When he reached the schoolhouse he found it was recess time and all the children were out in the yard playing tag, leap frog,crack-the-whip and such games as children always play at school. Billy stood watching them for some time and as they seemed to be having such great fun, he thought he would go in and join in a game of pussy-wants-a-corner he saw four or five girls and boys playing. Much to the surprise of this group, the first thing they knew a big, white goat was running from tree to tree to get an empty corner just as they were doing. At first they were so astonished that they stopped playing, but soon they went on as Billy kept running from tree to tree, frisking his little paint brush of a tail and kicking up his legs with glee. You remember he had lost part of his tail in France in the war where it was blown off by a bomb which had sent him flying up in the air.

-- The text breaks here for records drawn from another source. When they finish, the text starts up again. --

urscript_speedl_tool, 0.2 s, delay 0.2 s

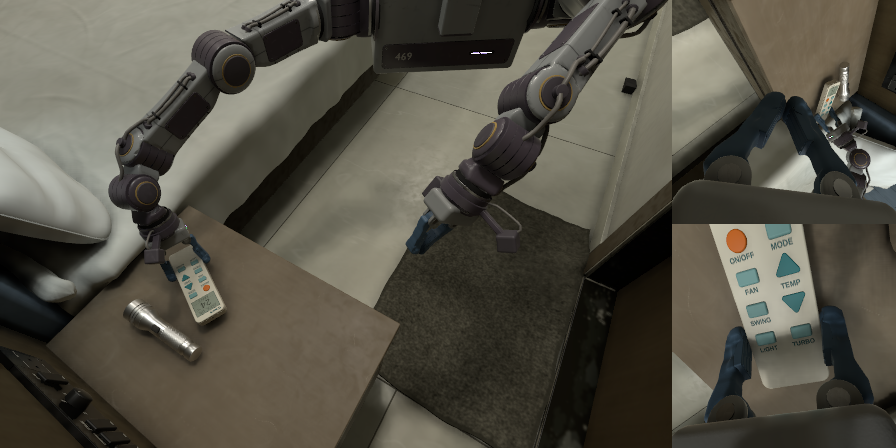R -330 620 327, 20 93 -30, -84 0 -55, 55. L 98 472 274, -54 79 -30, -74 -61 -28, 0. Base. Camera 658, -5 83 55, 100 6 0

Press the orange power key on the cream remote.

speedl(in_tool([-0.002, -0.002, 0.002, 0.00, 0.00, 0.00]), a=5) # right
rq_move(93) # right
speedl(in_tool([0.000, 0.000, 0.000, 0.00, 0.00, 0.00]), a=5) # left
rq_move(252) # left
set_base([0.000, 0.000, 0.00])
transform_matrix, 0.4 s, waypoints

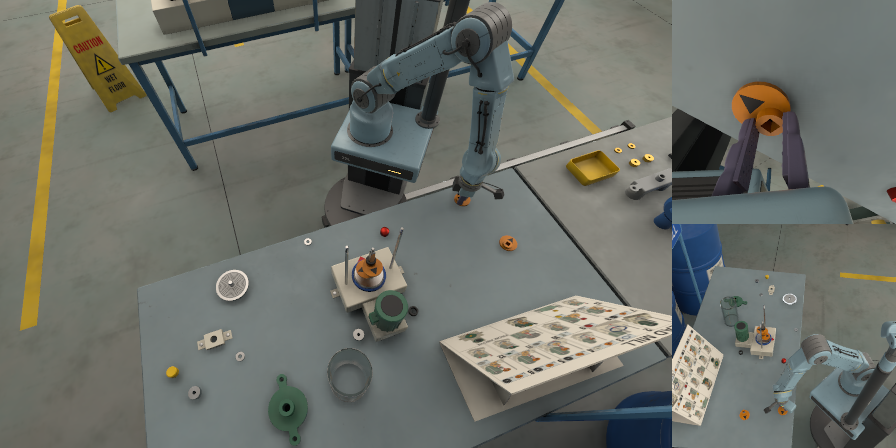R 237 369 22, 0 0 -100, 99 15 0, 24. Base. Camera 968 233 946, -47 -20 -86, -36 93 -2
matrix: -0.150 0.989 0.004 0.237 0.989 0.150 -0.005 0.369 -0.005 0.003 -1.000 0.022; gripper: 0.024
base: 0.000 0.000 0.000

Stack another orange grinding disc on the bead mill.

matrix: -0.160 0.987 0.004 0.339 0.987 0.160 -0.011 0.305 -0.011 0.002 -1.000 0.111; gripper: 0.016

Presently all the children had stopped their games to watch Billy play pussy-wants-a-corner. He was just beginning to grow tired of the sport when the school bell pealed out that recess was over and all the children ran to form in line to march back to their rooms. Each room had a separate line of its own. When Billy saw this, he too went and stood in line. As he knew nothing about the different rooms, he selected a line in which stood a pretty little girl with yellow hair hanging in long braids down her back. She was the last one in the line, and being very busy talking to the little girl just in front of her, she did not notice that any one was standing behind her.